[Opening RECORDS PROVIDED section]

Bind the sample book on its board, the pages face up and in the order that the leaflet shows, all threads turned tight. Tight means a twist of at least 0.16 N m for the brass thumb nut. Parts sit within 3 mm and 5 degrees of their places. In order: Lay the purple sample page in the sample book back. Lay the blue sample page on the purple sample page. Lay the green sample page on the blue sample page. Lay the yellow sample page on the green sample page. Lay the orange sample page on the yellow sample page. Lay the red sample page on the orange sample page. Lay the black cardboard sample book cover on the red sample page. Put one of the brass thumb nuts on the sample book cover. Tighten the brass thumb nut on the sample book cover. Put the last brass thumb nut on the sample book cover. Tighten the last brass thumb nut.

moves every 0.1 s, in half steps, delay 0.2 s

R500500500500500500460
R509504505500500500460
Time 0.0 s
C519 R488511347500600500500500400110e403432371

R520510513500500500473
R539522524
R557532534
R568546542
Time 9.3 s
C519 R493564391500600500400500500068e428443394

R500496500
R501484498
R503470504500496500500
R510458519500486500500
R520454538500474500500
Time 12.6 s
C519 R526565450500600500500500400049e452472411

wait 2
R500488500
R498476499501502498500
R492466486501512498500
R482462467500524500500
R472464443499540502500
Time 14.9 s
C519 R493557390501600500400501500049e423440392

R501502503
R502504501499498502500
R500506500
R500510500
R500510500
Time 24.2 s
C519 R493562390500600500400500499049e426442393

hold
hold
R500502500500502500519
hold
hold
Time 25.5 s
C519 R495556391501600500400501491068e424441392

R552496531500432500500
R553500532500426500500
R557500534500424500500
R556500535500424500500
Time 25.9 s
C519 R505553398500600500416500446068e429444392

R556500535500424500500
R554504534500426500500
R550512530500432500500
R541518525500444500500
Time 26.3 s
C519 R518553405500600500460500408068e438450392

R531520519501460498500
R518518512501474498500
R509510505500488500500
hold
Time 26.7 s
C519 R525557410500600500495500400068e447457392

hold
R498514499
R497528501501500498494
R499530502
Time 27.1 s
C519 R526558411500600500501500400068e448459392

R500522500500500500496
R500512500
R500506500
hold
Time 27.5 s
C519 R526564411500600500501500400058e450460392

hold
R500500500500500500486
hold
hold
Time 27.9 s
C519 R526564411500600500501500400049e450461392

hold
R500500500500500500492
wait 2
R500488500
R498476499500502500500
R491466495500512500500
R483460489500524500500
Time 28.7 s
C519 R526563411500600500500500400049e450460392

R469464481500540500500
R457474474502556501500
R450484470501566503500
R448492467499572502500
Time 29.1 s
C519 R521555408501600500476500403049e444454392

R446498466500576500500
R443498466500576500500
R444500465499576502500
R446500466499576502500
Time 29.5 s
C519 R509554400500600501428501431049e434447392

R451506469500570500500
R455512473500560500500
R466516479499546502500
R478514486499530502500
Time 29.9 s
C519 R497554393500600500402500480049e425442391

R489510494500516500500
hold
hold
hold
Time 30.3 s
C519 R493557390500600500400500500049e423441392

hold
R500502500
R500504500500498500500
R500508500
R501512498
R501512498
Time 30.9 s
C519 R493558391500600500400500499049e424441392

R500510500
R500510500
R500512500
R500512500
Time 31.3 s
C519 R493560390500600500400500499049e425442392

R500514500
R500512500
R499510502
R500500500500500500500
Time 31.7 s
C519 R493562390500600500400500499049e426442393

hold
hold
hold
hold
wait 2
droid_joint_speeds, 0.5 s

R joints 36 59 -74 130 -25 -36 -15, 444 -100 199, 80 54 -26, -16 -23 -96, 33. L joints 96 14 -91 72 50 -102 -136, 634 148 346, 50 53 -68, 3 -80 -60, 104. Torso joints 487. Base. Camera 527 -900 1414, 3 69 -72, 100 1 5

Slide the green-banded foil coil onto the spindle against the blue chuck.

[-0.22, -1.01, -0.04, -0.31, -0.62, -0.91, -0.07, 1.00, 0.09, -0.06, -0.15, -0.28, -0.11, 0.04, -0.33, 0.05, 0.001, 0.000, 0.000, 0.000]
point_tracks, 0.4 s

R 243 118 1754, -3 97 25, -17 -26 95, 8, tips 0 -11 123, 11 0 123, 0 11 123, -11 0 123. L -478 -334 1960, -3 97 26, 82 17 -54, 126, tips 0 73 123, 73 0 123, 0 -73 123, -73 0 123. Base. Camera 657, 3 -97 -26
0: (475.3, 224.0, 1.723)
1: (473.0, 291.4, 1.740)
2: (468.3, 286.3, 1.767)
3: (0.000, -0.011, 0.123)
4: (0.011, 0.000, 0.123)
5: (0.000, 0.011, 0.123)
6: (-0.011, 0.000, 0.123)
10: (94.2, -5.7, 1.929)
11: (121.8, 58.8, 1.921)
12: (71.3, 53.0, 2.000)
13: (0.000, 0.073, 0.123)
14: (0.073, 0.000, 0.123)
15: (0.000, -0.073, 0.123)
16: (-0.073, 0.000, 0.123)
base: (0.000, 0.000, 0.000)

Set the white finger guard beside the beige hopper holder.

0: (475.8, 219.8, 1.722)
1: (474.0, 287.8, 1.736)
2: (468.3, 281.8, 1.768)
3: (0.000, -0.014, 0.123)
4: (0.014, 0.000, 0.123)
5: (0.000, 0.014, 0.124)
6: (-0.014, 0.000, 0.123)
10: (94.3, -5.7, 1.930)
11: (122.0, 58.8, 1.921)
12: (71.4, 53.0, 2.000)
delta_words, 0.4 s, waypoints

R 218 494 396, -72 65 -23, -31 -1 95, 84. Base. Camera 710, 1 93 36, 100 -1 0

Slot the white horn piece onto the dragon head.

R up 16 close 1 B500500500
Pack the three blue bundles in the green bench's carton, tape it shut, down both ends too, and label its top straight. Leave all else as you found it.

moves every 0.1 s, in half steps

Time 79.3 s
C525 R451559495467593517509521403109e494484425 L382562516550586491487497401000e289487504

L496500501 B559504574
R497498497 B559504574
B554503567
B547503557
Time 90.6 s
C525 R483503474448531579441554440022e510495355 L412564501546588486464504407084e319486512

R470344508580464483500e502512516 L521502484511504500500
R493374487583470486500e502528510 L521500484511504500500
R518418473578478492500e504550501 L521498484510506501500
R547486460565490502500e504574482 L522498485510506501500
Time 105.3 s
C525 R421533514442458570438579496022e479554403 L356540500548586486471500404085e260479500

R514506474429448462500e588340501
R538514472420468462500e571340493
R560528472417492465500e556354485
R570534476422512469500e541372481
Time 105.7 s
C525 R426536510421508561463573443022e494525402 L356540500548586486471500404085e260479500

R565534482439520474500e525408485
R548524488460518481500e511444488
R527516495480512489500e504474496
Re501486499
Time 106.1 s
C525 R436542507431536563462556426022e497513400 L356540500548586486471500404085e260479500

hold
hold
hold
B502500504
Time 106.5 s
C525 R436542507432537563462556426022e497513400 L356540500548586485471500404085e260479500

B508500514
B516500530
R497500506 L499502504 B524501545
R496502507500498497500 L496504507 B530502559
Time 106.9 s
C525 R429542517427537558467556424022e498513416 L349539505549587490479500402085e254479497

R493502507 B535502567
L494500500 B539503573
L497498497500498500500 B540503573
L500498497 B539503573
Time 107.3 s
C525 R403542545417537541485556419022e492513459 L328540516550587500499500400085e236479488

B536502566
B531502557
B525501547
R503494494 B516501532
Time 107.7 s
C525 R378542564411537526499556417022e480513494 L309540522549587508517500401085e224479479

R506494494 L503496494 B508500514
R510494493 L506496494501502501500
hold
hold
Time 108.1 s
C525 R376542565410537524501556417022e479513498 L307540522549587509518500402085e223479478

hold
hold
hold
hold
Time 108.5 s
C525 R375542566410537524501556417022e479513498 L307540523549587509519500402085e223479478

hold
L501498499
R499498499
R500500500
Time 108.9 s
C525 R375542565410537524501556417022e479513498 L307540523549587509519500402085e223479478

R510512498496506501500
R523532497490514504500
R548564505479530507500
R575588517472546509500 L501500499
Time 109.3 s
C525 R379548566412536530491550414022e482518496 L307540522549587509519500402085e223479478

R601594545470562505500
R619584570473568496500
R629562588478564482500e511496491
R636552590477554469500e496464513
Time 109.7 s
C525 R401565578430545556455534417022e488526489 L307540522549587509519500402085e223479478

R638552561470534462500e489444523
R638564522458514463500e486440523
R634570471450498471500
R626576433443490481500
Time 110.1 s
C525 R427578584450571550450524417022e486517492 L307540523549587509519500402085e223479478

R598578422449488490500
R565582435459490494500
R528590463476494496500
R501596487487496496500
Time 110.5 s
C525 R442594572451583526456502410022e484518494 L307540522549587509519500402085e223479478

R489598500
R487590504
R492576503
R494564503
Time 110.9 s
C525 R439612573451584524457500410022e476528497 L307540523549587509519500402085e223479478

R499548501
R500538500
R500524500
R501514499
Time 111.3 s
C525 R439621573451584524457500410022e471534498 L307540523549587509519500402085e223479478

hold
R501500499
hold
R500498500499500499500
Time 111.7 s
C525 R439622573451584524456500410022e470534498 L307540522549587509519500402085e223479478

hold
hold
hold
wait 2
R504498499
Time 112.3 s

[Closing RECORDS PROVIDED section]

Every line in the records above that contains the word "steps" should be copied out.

moves every 0.1 s, in half steps, delay 0.2 s
moves every 0.1 s, in half steps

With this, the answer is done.